I was in front of the barricade which was directly next to the stage you were going to stand on. I managed to be within the first ten fans entering the concert arena. And to be honest, I still couldn’t believe I was actually there. I was feeling so many emotions at once. Love, excitement, nervousness, fear, hope. The moment I’d been waiting for arrived. Insane, right? The moment that would change my future. It’d decide everything. Whether everything I’d done was worth it or not, whether I’d be happy or not, whether I’d be able to live or not. Whether it would be you and me, or not. It was such a scary thought. What if nothing would go by plan and my whole life would get ruined? I was so scared. But I wasn’t going to think about this. I was just going to focus on the excitement and love I felt. I was going to record you on my most beautiful moment in my life. I was so nervous. My heart had never beaten this fast before, I felt like I was going insane. I couldn’t wait to give you the ring. I was at the front, so I hoped you’d see me. You’d have to. Please.
Finally – you were coming on stage. You just came in front of my eyes. For the first time. I was screaming my lungs out. I was crying. I felt like I was going to faint or die, I didn’t know. How were you real? How was I so lucky to see you with my own eyes? You were so beautiful that I was scared. What if you’d disappear? You were shining more than anything else, it’d been like this for eternity. You were the brightest star in my universe. Your face and body were perfect. And the suit you were wearing that night. Oh, the man you were.
“Hello everyone! Let’s have some fun tonight! I love you!”

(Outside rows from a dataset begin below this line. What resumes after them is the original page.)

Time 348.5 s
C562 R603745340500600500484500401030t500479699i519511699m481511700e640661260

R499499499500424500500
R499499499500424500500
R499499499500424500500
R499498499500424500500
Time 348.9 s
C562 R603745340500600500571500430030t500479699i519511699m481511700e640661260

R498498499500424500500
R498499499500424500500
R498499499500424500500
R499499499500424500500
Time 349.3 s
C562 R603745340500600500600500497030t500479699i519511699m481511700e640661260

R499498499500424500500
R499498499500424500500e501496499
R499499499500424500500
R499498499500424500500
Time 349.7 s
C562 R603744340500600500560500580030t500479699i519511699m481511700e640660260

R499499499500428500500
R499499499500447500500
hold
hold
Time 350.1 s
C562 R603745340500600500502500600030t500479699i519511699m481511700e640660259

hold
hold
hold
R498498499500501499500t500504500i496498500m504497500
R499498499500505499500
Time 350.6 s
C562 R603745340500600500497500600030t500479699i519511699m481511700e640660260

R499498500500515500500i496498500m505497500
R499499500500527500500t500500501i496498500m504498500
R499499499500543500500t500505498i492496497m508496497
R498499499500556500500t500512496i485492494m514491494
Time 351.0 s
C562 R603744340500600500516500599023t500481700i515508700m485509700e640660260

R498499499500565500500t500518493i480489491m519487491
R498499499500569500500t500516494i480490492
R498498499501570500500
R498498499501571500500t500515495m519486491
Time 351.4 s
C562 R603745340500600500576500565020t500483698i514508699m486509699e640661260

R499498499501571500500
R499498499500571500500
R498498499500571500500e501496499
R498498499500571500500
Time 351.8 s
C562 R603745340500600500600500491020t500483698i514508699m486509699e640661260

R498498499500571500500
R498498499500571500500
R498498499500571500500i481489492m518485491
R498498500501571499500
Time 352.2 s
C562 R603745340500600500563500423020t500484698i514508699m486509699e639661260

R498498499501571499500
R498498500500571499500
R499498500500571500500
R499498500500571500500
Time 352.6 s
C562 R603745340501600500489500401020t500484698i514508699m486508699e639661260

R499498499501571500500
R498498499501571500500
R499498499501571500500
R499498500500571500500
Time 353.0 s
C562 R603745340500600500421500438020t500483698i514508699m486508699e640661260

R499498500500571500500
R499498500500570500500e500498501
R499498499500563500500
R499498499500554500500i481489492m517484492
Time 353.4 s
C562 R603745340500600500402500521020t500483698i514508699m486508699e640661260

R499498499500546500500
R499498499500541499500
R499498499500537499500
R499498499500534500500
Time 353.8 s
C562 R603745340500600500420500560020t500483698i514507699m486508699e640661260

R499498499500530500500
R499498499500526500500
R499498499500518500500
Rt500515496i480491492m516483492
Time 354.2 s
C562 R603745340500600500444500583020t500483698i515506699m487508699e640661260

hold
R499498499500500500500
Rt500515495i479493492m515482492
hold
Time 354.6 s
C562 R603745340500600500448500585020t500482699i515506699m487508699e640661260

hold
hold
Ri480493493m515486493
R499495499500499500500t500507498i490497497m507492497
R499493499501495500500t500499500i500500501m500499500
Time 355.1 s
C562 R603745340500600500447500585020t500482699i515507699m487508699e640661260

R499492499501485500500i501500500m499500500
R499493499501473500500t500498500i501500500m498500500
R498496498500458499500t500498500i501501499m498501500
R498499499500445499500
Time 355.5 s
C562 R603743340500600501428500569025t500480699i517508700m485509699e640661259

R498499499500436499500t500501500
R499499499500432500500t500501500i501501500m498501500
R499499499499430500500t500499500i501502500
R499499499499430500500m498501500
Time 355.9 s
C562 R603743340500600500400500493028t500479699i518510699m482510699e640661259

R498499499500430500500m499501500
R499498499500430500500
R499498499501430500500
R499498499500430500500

Your voice. Your beautiful voice I’d heard for more than a million times. But it was billions of times more beautiful than I’d ever imagined. You started to sing and I was convinced I was in heaven. All of this seemed like a dream. I was scared I’d lose you. I loved you so much. I wouldn’t be able to handle your disappearance.
While I was singing, actually screaming, along, I waved at you. You were so near. Your eyes were looking through the crowd and landed on me. I stopped screaming. My heart started exploding. You were still looking at me, I was still looking at you. In this huge room, there was only you. And me. Time stood still while we were looking at each other for the first time in our existence. And I fell in love with you all over again. It felt like love at first sight. Did you feel the same? I didn’t know how to act while you were looking at me. Why me? Your eyes met mine for a few long seconds. I couldn’t help myself but smile at you, as I wanted you to feel the unreal, endless amount of love I had for you. You were smiling back. Your lips were forming your soft, shy, genuine smile. And I was so in love with you that no words could ever be enough for my feelings.
Whenever you started to look at your other admirers and danced all over the stage, you somehow always ended up in front of me and looked into my eyes. Was I just making this up and imagining? I truly wanted to believe that the things I was noticing were real, so I decided I was just going to enjoy the moment and your presence. Looking at the person I’d wanted to look at for a long time made me feel something new. The person I loved most and the only one who made me love love, who made me love life. I was happier than ever.